5/10
These Ships Don't Pass Unnoticed
14 January 2013
Living On Love is a roadshow remake of Rafter Romance that William Powell and Ginger Rogers had done only four years earlier. Someone at RKO must have been stuck for an original story and recycle this one. The slightly less well known James Dunn and Whitney Bourne are in this film as leads.

It's a pleasant enough comedy concerning two people sharing a room at different hours. Whitney is a salesgirl working selling electric shavers for Franklin Pangborn who would like to get better acquainted and she works by day. Her night time roommate is Dunn who is an artist, but works at night as a truck dispatcher.

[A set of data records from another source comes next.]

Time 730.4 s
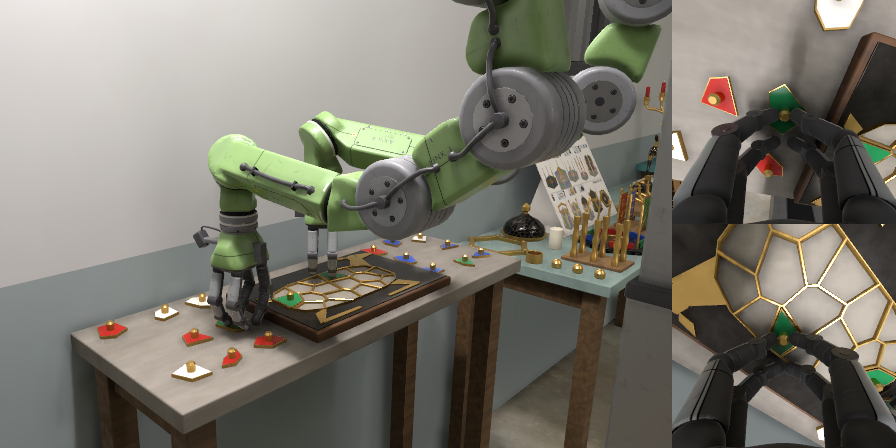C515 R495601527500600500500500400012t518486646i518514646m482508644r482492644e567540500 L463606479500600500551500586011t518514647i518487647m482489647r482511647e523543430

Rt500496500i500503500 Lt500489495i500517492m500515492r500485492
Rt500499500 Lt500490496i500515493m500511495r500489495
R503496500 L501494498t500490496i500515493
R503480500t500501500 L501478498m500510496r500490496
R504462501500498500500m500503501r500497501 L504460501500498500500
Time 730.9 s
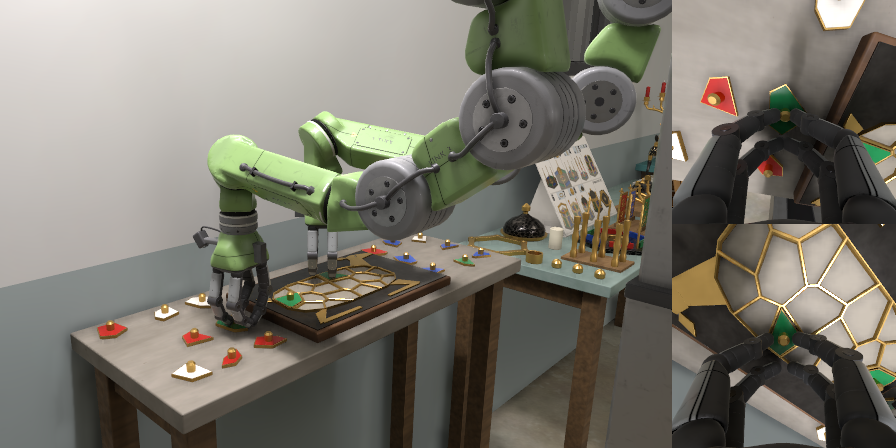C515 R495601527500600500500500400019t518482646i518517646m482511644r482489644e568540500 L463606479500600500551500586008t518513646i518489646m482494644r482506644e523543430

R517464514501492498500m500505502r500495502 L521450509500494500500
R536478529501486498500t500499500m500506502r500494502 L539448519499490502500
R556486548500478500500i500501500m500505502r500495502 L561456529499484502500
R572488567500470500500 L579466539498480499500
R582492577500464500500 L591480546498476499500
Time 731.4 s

These two ships that pass in the night don't pass unnoticed and both have habits that annoy. But when they happen to meet there is an attraction that takes the entire running time of the film to bear fruit. Of course neither figure out that the other is the annoying roommate until almost the end of the film.

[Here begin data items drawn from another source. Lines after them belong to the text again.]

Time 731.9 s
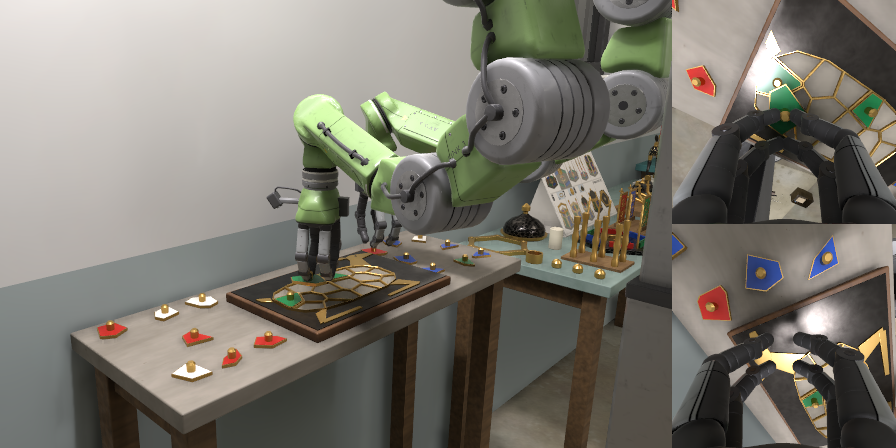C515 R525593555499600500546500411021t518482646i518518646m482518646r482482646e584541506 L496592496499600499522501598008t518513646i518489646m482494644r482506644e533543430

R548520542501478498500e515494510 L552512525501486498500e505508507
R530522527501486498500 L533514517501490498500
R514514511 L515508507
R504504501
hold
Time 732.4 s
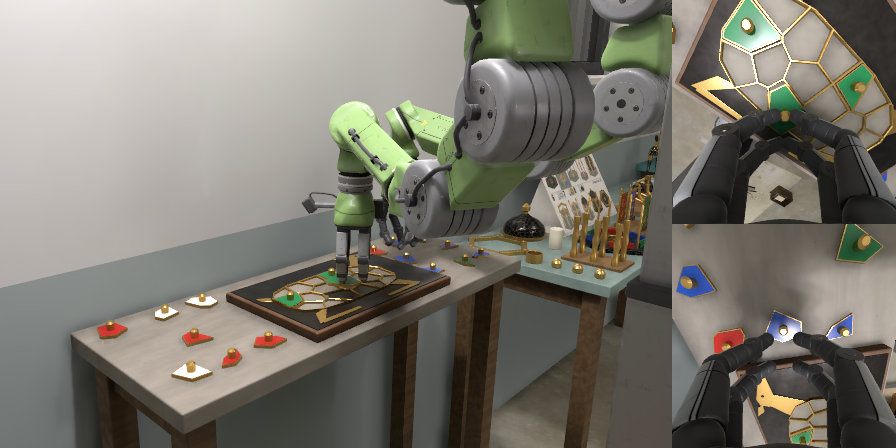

Living On Love is a pleasant enough screwball comedy with some other good supporting performances by Joan Woodbury as the daughter of the owner of a nearby restaurant that both leads meet at and who has an interest in Dunn. And best of all is Solly Ward as the landlord who for the want of a radio with all kinds of features rents that room with that arrangement to Bourne.

Some of the same comedy situations can also be found in The More The Merrier, a slightly better known film. Even with lesser known leads, Living On Love is your average screwball Thirties comedy much like it's predecessor.